如何使用 R 中的嵌套函数高效地执行复杂的行操作?

How to efficiently do complex row operations with nested functions in R?

给定一个多维数组,例如zoo 对象 z,包含列 a,b,c,x。进一步给出一个函数 W(w=c(1,1,1), x),例如单独对每一列加权,但 也取决于列 x 中的特定行值。如何在这里有效地进行行操作,例如计算 rowWeightedMeans?

众所周知,R::zoo对于行操作非常快速高效,如果函数非常简单,例如:

W <- function(w) { return(w); }
z[,"wmean"] <- rowWeightedMeans(z[,1:3], w=W(c(0.1,0.5,0.3)))

但是如果 W() 取决于该行中的值怎么办?例如:

W <- function(w, x) { return(w*x); }
z[,"wmean"] <- rowWeightedMeans(z[,1:3], w=W(c(0.1,0.5,0.3), z[,4]))

R 在这里抱怨,因为它不知道如何处理 nested 函数中参数的多维。

解决方案可以是 for(i in 1:nrow(z)) 循环,并为每一行单独计算值 i。但是,对于大型数据集,这需要大量额外的计算工作和时间。

编辑

好的伙计们,感谢您的宝贵时间和批评。我尝试并测试了您所有的答案,但必须承认实际问题没有得到解决或理解。例如,我没有要求重写我的权重函数或计算,因为我已经提供了更复杂计算的最小版本。这里的问题或问题要深得多。所以我坐下来,试图将问题归结为邪恶的根源,并为您找到了一个没有任何 zoos、weightedMeans 等的最小工作示例。给你:

z <- data.frame(matrix (1:20, nrow = 4))
colnames (z) <- c ("a", "b", "c", "x", "y")
z
#   a b  c  x  y
#1 1 5  9 13 17
#2 2 6 10 14 18
#3 3 7 11 15 19
#4 4 8 12 16 20

W <- function(abc, w, p) { 
  ifelse (w[1] == p, return(length(p)), return(0))
  # Please do not complain! I know this is stupid, but it is an MWE
  # and my calculations contained in W() are much more complex!
}

z[,"y"] <- W(z[,1:3], c(14,7,8), z[,"x"])
# same result: z[,"y"] <- apply(z[,1:3], 1, W, c(14,7,8), z[,"x"])
z
#  a b  c  x y
#1 1 5  9 13 4
#2 2 6 10 14 4
#3 3 7 11 15 4
#4 4 8 12 16 4

# expected outcome:
#  a b  c  x y
#1 1 5  9 13 0
#2 2 6 10 14 4
#3 3 7 11 15 0
#4 4 8 12 16 0

我面临的问题是,R 将 z[,"x"] 的所有行传递给函数,但是,我希望它只采用与 z[,"y"] 行对应的行,即当前在 R 循环通过它时在内部处理。在此示例中,我希望 14==14 仅出现在第 2 行! 那么:如何告诉 R 逐行传递给函数?

解决方案

除了获奖和接受的答案,我想在这里总结一下解决方案,以提高清晰度并更好地概述讨论。

这个问题不是关于重写特定函数W(例如加权)。这只是关于 R 无法将多个逐行参数传递给通用函数的问题。通过使用 z$y <- f(z$a, z$x)z$y <- apply(z$a, 1, f, z$x),这两种方法仅将 第一个 参数作为逐行传递,第二个参数作为包含所有行的完整列传递.这似乎是我们需要解决的 R 的固有行为。

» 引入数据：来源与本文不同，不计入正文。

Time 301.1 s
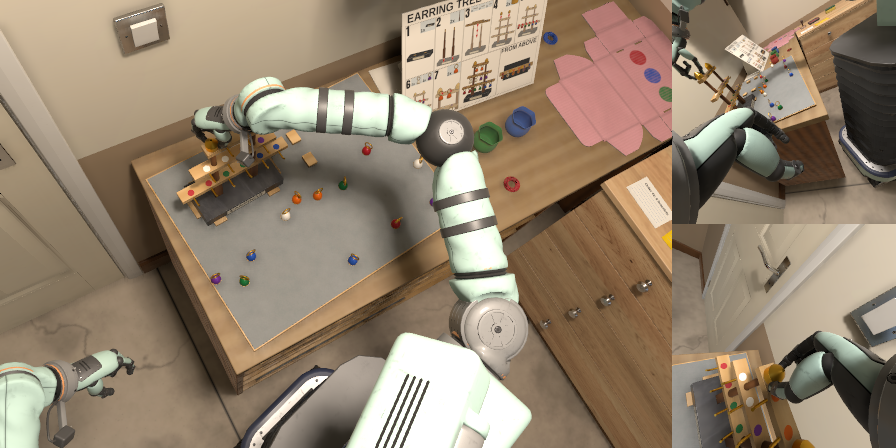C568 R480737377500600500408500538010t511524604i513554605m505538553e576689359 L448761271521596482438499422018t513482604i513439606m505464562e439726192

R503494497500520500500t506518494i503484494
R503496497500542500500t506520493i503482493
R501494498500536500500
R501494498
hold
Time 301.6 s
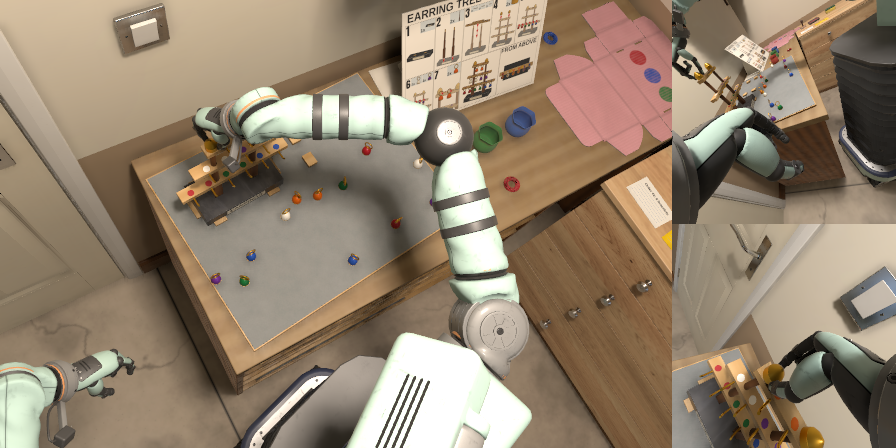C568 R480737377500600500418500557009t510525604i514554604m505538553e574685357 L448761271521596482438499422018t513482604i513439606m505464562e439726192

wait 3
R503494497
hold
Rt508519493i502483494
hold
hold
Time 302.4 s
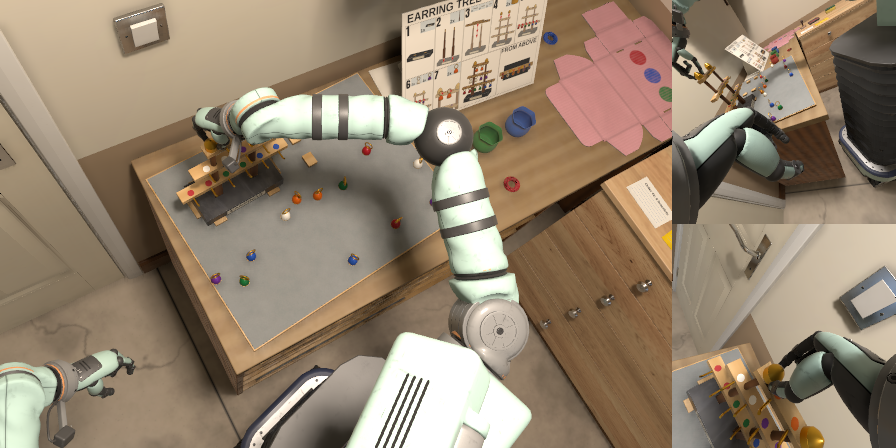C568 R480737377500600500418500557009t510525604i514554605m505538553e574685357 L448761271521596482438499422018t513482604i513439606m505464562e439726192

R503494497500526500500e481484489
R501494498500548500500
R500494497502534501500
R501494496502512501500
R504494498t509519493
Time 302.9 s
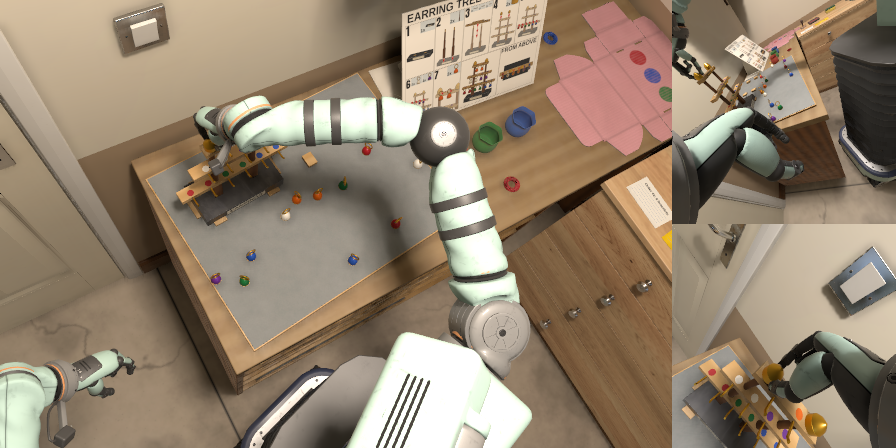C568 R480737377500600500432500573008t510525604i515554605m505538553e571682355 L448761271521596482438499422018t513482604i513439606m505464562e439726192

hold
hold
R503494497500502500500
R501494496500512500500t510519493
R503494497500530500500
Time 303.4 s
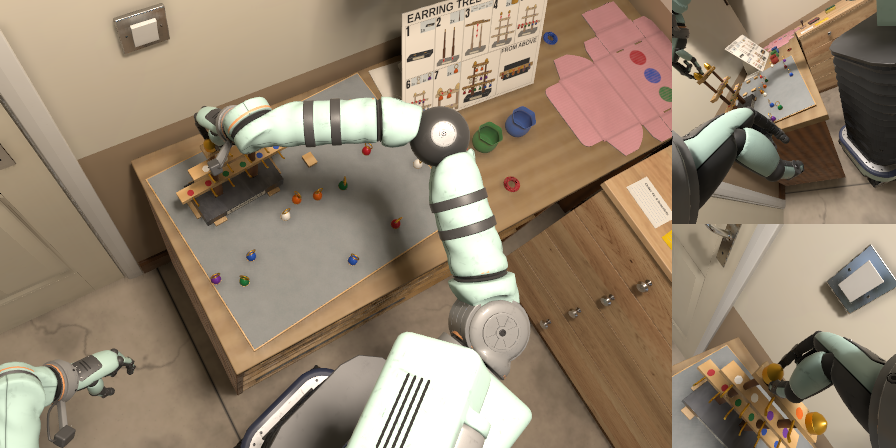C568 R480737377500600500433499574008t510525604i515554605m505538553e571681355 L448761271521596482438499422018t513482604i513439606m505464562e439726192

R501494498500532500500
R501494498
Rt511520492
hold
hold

为了解决这个问题,需要将整行作为单个参数传递给包装函数,然后包装函数会对该行应用特定的计算。权重问题的解决方案:

f <- function(x) weighted.mean(x[1:3], W(c(0.1,0.5,0.3), x[4]))
z[,"wmean"] <- apply(z[,1:4], 1, f)

数据框一般问题的解决方案:

f <- function(x) W(x[1:3], c(14,7,8), x[4])
z$y <- apply(z, 1, f)

Brian 在他接受的答案中还提供了使用编译的 C 代码的更快的方法。感谢@BrianAlbertMonroe、@jaimedash 和@inscaven 处理了这个问题,并暗示了这个解决方案。

还没有真正使用过 zoorowWeightedMeans,但是如果您只是在对行元素取平均值之前将权重应用于行元素,并且要求权重取决于其中一个元素行:

z <- matrix(rnorm(100),ncol=4)

W <- function(row, weights){
    weights <- weights * row[4]
    row2 <- row[1:3] * weights
    sum(row2) / sum(weights)

}

w.means <- apply(z, 1, W, weights = c(0.1, 0.5, 0.3))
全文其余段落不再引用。